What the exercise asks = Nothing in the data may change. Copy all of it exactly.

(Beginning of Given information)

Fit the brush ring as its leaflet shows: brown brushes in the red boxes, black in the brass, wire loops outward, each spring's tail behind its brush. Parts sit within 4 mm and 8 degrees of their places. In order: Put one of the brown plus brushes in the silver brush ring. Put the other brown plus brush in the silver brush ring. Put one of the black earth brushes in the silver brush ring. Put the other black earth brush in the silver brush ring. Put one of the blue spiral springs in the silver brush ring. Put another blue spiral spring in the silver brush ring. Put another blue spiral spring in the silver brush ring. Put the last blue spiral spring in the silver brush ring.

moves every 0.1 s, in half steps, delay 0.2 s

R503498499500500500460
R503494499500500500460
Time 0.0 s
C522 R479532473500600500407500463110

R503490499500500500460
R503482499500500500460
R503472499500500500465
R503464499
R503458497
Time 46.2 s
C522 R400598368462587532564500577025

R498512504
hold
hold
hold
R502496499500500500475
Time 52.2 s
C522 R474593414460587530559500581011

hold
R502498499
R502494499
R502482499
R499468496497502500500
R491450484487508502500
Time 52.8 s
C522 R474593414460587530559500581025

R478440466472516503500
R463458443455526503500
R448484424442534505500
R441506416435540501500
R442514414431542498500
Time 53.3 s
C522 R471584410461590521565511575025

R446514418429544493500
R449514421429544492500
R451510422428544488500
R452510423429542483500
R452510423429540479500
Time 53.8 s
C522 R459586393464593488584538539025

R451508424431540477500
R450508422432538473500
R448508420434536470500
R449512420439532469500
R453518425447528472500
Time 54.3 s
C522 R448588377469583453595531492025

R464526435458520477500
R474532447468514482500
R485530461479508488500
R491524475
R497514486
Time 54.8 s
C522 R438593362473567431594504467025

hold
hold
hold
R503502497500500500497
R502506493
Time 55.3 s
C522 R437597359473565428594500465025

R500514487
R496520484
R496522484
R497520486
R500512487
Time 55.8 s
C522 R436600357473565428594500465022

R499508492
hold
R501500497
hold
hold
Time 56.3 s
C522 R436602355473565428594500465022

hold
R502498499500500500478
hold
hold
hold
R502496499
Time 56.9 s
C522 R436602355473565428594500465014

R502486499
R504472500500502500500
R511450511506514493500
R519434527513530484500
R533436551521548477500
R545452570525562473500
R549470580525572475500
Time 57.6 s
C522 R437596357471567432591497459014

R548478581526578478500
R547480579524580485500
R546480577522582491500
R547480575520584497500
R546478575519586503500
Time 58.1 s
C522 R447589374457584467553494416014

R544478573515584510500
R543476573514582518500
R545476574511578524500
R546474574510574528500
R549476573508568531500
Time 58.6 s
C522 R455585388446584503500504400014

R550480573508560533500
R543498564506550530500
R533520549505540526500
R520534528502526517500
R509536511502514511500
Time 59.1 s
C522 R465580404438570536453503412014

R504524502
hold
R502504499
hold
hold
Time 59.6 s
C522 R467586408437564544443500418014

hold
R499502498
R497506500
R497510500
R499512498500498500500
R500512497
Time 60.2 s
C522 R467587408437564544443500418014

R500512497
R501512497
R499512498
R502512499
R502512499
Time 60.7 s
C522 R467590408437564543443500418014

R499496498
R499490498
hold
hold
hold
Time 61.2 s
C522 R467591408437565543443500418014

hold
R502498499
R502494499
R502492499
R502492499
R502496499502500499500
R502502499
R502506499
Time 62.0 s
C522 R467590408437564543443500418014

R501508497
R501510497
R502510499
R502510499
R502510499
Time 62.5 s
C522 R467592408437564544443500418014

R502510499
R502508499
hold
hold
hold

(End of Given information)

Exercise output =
Fit the brush ring as its leaflet shows: brown brushes in the red boxes, black in the brass, wire loops outward, each spring's tail behind its brush. Parts sit within 4 mm and 8 degrees of their places. In order: Put one of the brown plus brushes in the silver brush ring. Put the other brown plus brush in the silver brush ring. Put one of the black earth brushes in the silver brush ring. Put the other black earth brush in the silver brush ring. Put one of the blue spiral springs in the silver brush ring. Put another blue spiral spring in the silver brush ring. Put another blue spiral spring in the silver brush ring. Put the last blue spiral spring in the silver brush ring.

moves every 0.1 s, in half steps, delay 0.2 s

R503498499500500500460
R503494499500500500460
Time 0.0 s
C522 R479532473500600500407500463110

R503490499500500500460
R503482499500500500460
R503472499500500500465
R503464499
R503458497
Time 46.2 s
C522 R400598368462587532564500577025

R498512504
hold
hold
hold
R502496499500500500475
Time 52.2 s
C522 R474593414460587530559500581011

hold
R502498499
R502494499
R502482499
R499468496497502500500
R491450484487508502500
Time 52.8 s
C522 R474593414460587530559500581025

R478440466472516503500
R463458443455526503500
R448484424442534505500
R441506416435540501500
R442514414431542498500
Time 53.3 s
C522 R471584410461590521565511575025

R446514418429544493500
R449514421429544492500
R451510422428544488500
R452510423429542483500
R452510423429540479500
Time 53.8 s
C522 R459586393464593488584538539025

R451508424431540477500
R450508422432538473500
R448508420434536470500
R449512420439532469500
R453518425447528472500
Time 54.3 s
C522 R448588377469583453595531492025

R464526435458520477500
R474532447468514482500
R485530461479508488500
R491524475
R497514486
Time 54.8 s
C522 R438593362473567431594504467025

hold
hold
hold
R503502497500500500497
R502506493
Time 55.3 s
C522 R437597359473565428594500465025

R500514487
R496520484
R496522484
R497520486
R500512487
Time 55.8 s
C522 R436600357473565428594500465022

R499508492
hold
R501500497
hold
hold
Time 56.3 s
C522 R436602355473565428594500465022

hold
R502498499500500500478
hold
hold
hold
R502496499
Time 56.9 s
C522 R436602355473565428594500465014

R502486499
R504472500500502500500
R511450511506514493500
R519434527513530484500
R533436551521548477500
R545452570525562473500
R549470580525572475500
Time 57.6 s
C522 R437596357471567432591497459014

R548478581526578478500
R547480579524580485500
R546480577522582491500
R547480575520584497500
R546478575519586503500
Time 58.1 s
C522 R447589374457584467553494416014

R544478573515584510500
R543476573514582518500
R545476574511578524500
R546474574510574528500
R549476573508568531500
Time 58.6 s
C522 R455585388446584503500504400014

R550480573508560533500
R543498564506550530500
R533520549505540526500
R520534528502526517500
R509536511502514511500
Time 59.1 s
C522 R465580404438570536453503412014

R504524502
hold
R502504499
hold
hold
Time 59.6 s
C522 R467586408437564544443500418014

hold
R499502498
R497506500
R497510500
R499512498500498500500
R500512497
Time 60.2 s
C522 R467587408437564544443500418014

R500512497
R501512497
R499512498
R502512499
R502512499
Time 60.7 s
C522 R467590408437564543443500418014

R499496498
R499490498
hold
hold
hold
Time 61.2 s
C522 R467591408437565543443500418014

hold
R502498499
R502494499
R502492499
R502492499
R502496499502500499500
R502502499
R502506499
Time 62.0 s
C522 R467590408437564543443500418014

R501508497
R501510497
R502510499
R502510499
R502510499
Time 62.5 s
C522 R467592408437564544443500418014

R502510499
R502508499
hold
hold
hold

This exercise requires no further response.